Evaluation of Screening Methods for the Isolation of Biosurfactant Producing Marine Bacteria

Rengathavasi Thavasi1*, Shilpy Sharma1 and Singaram Jayalakshmi2
1Department of Chemical and Biological Sciences, Polytechnic Institute of New York University, 6 Metrotech Center, Brooklyn, New York 11201, USA
2CAS in Marine Biology, Annamalai University, Parangipettai 608502, TN, Indi
Corresponding Author : Rengathavasi Thavasi
Department of Chemical and Biological Sciences
Polytechnic Institute of New York University
6 Metrotech Center, Brooklyn
New York 11201, USA
Tel: +1 718-260-3960
Fax: +1 718-260-3075
E-mail: [email protected]
Received October 21, 2011; Accepted November 10, 2011; Published November 12, 2011
Citation: Thavasi R, Sharma S, Jayalakshmi S (2011) Evaluation of Screening Methods for the Isolation of Biosurfactant Producing Marine Bacteria. J Phylogenetics Evol Biol S1:001. doi:10.4172/2157-7463.S1-001
Copyright: © 2011 Thavasi R, et al.

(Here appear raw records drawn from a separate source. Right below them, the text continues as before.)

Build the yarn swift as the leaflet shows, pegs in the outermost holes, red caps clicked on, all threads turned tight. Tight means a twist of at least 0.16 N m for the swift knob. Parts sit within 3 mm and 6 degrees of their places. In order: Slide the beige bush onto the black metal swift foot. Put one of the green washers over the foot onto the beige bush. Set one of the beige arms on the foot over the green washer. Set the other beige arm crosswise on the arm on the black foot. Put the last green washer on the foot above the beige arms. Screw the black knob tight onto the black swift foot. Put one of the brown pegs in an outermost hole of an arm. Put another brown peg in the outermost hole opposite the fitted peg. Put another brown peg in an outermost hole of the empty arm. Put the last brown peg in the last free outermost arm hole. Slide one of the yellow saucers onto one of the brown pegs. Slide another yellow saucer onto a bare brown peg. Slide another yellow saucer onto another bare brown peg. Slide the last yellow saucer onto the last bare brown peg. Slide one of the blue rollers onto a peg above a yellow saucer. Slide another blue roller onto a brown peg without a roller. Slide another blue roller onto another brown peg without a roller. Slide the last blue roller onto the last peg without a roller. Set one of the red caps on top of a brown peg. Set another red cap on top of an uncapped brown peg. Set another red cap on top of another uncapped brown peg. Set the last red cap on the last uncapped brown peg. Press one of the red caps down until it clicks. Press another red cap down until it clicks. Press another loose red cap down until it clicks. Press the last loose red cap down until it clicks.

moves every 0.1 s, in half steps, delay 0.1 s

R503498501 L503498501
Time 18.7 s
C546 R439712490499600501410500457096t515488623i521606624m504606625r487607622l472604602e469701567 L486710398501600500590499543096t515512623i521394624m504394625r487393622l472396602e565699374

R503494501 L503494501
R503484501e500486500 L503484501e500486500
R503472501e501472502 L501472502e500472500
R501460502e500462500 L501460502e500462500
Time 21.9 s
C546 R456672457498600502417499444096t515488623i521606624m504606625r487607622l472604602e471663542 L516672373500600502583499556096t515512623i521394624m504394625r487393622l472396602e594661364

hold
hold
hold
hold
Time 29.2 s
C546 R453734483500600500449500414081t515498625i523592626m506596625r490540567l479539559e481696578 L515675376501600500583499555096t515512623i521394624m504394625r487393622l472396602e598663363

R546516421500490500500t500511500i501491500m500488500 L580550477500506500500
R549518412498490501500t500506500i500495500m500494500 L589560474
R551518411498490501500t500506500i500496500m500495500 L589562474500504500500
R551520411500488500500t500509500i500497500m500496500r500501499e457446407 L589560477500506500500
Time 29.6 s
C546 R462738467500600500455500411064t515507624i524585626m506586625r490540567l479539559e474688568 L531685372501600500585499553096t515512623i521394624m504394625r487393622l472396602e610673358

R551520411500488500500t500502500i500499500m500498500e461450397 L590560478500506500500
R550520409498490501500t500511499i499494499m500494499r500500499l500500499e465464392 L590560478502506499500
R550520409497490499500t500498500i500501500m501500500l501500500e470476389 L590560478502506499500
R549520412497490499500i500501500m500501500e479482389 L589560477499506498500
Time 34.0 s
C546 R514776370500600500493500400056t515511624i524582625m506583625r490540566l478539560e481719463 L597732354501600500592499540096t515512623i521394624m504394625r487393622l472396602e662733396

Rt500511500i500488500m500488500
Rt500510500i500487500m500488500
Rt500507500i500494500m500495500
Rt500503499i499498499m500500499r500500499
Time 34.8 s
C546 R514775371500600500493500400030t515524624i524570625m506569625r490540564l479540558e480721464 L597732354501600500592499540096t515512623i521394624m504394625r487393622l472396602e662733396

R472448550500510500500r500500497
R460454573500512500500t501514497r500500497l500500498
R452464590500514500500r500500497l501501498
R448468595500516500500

This is an open-access article distributed under the terms of the Creative Commons Attribution License, which permits unrestricted use, distribution, and reproduction in any medium, provided the original author and source are credited.


Hemolytic assay, bacterial adhesion to hydrocarbons (BATH) assay, drop collapse assay, oil spreading assay, emulsification assay and surface tension measurement were compared for their reliability and ease of use to screen biosurfactant producing bacteria. 105 bacterial strains were screened for their biosurfactant production. Results from screening methods revealed that hemolytic and BATH assays are not reliable methods to check biosurfactant production because hemolytic assay relies on lysis of blood cells, which can be caused by compounds produced by microbes other than the biosurfactants. In that case hemolytic assay may include strains that do not produce biosurfactant. BATH assay relies on hydrophobicity or adherence of cells with hydrophobic compounds. Results obtained in BATH assay for three bacterial isolates, Branhamella catarrhalis, Citrobacter intermedius and Klebsiella ozaenae were positive, but when the same isolates screened for drop collapse, oil spreading, and surface tension measurement the results were negative. This indicates that these bacterial cells are either acting as biosurfactant themselves (cell surface) or they don’t have the ability to produce biosurfactants. In conclusion, drop collapse and oil spreading assays are reliable methods to screen large number of samples. However, for confirmation surface tension measurement can be used at the end. Another interesting finding in this study was the use of crude oil as hydrophobic substrate for the isolation of biosurfactant producing bacterial strains; this approach may be useful during the initial isolation of biosurfactant producing bacteria to reduce the number of strains to be screened.